By putting his love for Delilah before his love for God, Samson crosses a line. When he wakes to find his head shaved, he knows he’s gone too far. His spiritual conviction that God is on his side deserts him.
We could argue that some of the things Samson had supposedly done in the power of God were not very godly anyway. His murderous behaviour during his guerrilla campaign against the Philistines marks him out as the worst kind of religious fanatic - someone who switches from an easy-going tolerance and openness to blind hatred just because of one betrayal, brought about by those bullies at his wedding. But the point is that that he believes God is with him and that belief is the source of his strength.
When he allows Delilah to betray him that self-confidence abandons Samson, until the moment when he gets the chance for revenge. Then for the first time he prays, ‘Lord remember me, and strengthen me only this once.’

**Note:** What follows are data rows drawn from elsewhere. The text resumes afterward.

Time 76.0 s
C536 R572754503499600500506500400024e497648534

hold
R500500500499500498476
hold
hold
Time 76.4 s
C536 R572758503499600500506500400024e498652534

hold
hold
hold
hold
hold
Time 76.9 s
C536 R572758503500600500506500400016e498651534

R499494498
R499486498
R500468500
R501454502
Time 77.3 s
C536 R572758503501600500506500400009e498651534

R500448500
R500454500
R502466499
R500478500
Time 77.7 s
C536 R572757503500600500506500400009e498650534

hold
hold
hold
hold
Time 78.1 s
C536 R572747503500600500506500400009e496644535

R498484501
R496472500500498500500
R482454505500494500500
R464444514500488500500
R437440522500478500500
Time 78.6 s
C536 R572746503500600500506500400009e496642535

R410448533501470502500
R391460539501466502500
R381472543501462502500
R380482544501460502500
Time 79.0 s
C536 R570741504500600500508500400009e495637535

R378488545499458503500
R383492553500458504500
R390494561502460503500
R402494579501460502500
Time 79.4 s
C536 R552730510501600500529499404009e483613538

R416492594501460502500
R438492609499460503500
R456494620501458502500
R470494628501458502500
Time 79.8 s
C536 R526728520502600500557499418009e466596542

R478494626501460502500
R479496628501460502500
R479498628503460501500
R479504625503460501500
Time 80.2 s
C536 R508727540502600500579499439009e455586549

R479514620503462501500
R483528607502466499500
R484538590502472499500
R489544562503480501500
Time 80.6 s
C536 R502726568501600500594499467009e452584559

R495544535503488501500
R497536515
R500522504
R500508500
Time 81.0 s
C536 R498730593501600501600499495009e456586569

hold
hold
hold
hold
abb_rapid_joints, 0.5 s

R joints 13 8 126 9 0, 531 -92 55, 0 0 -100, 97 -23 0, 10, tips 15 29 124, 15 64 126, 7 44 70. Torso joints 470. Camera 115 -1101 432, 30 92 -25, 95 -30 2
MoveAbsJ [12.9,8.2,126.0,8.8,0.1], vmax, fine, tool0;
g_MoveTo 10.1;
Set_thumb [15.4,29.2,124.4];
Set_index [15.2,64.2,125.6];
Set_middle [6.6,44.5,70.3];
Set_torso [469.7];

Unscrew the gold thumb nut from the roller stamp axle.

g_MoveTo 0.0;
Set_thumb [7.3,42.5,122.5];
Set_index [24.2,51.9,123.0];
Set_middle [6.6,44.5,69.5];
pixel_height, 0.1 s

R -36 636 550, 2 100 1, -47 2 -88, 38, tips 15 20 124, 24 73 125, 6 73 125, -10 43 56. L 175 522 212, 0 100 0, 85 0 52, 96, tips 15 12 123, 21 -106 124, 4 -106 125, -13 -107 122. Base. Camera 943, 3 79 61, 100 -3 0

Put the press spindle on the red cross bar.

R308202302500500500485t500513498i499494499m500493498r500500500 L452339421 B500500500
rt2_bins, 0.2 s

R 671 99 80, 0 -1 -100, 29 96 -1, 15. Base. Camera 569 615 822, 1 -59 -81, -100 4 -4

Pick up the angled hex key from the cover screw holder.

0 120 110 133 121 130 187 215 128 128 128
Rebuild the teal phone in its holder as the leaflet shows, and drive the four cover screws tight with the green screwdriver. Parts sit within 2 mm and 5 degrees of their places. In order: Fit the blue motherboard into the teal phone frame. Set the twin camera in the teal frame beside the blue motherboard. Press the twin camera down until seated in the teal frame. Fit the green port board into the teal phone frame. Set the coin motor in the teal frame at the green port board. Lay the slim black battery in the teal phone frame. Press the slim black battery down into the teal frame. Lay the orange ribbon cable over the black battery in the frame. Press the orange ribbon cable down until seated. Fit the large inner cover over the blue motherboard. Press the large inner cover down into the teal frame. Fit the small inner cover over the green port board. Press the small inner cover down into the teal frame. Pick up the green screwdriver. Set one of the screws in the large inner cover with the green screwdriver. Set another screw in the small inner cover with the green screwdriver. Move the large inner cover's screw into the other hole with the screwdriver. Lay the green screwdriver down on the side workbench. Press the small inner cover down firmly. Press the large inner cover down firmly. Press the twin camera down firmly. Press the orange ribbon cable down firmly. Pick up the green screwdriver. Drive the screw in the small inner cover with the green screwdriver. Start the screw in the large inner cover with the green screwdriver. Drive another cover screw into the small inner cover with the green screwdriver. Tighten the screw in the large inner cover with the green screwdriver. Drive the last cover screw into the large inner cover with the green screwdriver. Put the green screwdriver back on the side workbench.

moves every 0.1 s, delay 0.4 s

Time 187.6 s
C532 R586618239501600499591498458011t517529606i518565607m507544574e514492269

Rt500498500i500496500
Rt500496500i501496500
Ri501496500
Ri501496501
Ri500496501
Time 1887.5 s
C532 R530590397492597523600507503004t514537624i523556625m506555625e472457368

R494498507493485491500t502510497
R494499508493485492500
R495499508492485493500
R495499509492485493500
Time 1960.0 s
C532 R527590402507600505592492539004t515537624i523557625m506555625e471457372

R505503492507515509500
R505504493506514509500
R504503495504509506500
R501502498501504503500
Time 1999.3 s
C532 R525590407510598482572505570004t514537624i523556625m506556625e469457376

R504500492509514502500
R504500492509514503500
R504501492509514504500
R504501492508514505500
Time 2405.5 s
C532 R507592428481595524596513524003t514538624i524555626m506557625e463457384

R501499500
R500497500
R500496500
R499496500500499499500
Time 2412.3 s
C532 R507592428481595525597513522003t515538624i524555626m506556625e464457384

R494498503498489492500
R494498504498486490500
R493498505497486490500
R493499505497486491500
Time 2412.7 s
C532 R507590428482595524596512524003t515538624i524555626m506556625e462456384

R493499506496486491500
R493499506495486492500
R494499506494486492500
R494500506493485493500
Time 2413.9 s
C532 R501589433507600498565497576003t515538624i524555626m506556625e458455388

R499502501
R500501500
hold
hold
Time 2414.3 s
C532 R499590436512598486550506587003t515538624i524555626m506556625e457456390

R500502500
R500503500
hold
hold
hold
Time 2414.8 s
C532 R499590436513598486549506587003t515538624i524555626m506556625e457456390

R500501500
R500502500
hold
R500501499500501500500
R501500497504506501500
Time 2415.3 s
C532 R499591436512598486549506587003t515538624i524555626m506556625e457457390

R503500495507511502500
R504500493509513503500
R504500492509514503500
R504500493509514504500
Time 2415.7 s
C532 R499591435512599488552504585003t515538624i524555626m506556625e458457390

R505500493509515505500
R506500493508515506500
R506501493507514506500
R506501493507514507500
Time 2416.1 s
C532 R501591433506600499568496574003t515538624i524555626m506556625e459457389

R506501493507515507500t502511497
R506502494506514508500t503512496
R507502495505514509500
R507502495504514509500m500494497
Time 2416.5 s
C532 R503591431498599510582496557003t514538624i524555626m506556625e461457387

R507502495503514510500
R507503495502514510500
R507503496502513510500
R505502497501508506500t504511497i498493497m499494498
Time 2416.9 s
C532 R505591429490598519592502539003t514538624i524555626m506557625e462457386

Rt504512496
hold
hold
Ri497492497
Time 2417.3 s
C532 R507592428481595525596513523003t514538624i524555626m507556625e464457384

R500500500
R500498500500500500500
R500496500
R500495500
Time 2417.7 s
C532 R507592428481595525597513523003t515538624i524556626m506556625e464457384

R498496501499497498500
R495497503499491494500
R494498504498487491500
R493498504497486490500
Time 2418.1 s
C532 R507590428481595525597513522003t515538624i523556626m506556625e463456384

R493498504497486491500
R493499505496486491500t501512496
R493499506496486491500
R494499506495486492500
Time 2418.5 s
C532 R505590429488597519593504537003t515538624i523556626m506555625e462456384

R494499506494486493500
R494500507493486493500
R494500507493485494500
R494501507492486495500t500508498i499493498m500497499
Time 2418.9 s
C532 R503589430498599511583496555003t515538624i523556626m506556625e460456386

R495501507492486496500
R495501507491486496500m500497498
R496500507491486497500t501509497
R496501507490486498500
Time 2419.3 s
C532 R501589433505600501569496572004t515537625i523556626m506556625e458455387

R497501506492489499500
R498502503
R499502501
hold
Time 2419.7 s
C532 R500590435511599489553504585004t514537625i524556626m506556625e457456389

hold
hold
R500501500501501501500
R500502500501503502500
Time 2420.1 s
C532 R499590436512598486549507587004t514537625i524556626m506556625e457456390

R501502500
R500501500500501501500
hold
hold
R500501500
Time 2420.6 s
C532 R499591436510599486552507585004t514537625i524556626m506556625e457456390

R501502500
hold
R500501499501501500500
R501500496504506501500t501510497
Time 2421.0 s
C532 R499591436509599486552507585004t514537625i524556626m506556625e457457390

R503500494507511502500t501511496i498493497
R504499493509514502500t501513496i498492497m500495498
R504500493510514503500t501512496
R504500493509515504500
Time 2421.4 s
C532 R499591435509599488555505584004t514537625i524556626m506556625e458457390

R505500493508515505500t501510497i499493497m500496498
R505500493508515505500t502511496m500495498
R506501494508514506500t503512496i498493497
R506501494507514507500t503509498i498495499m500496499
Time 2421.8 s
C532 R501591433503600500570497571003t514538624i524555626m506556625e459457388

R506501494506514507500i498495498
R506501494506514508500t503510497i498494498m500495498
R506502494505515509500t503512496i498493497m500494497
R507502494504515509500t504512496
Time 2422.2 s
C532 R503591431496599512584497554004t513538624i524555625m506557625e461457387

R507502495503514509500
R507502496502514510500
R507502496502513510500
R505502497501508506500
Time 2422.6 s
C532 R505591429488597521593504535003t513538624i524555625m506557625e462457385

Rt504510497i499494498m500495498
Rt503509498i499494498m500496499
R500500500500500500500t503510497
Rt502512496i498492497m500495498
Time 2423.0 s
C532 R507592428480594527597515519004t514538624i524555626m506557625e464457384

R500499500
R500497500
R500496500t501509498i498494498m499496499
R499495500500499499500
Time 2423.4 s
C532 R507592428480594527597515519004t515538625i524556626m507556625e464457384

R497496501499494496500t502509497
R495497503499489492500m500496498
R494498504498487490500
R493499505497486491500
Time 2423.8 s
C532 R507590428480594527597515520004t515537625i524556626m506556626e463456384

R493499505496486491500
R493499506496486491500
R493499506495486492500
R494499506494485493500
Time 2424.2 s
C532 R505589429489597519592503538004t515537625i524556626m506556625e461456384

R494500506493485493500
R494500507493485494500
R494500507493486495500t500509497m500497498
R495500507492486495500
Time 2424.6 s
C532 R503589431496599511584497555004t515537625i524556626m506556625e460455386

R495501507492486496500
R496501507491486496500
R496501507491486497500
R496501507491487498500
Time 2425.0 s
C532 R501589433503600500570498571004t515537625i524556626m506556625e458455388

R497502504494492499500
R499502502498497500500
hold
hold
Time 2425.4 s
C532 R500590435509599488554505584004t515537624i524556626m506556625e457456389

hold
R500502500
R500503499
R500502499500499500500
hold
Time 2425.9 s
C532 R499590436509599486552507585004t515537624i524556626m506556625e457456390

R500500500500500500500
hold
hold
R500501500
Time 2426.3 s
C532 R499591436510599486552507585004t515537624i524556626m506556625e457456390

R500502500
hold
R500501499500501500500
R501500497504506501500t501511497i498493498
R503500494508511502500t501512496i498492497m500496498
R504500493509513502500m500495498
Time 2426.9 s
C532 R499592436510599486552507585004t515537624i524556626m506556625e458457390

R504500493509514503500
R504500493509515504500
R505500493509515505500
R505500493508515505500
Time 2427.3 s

Samson makes it into the Bible only because he’s a folk hero of his nation’s resistance to oppressors like the Philistines and because his spectacular suicide attack seems to be a victory for Israel’s God over the god Dagon. But in this modern age of suicide bombings and religiously motivated violence that's not the message we can take from his story.
For us the message has to be about finding strength - spiritual strength not physical power - through trust in God. As St Paul says, ‘Grace is sufficient for [us], for power is made perfect in weakness. So, I will boast all the more gladly of my weaknesses, so that the power of Christ may dwell in me. Therefore I am content with weaknesses, insults, hardships, persecutions, and calamities for the sake of Christ; for whenever I am weak, then I am strong.’
Samson, the proverbial strongman, is reduced to weakness when he loses his confidence in God’s protection but, in the face of insults, hardships, persecutions and calamity, he finds strength again. Samson uses it to wreak revenge but I think we have to use God’s strength to work for salvation, to build up struggling churches, to make mission contemporary and relevant to the communities around us, to achieve things which, relying purely on our own strength, would be impossible.
The writer of the Letter to the Hebrews asks, ‘What more should I say? For time would fail me to tell of Gideon, Barak, Samson, Jephthah, of David and Samuel and the prophets— who through faith conquered kingdoms, administered justice, obtained promises, shut the mouths of lions, quenched raging fire, escaped the edge of the sword, won strength out of weakness, became mighty in war, put foreign armies to flight.’ He specifically mentions Samson by name, but that mention of winning strength out of weakness couldn't be more appropriate and must also be a reference to him.
Samson, the guy who can kill lions with his bare hands and slay whole regiments with the jawbone of an ass, turns out to be a symbol of how spiritual weakness can disable and imprison us. But he also teaches us that when we turn to God, instead of relying on our own strength, we’re never forgotten. His grace will be sufficient for us.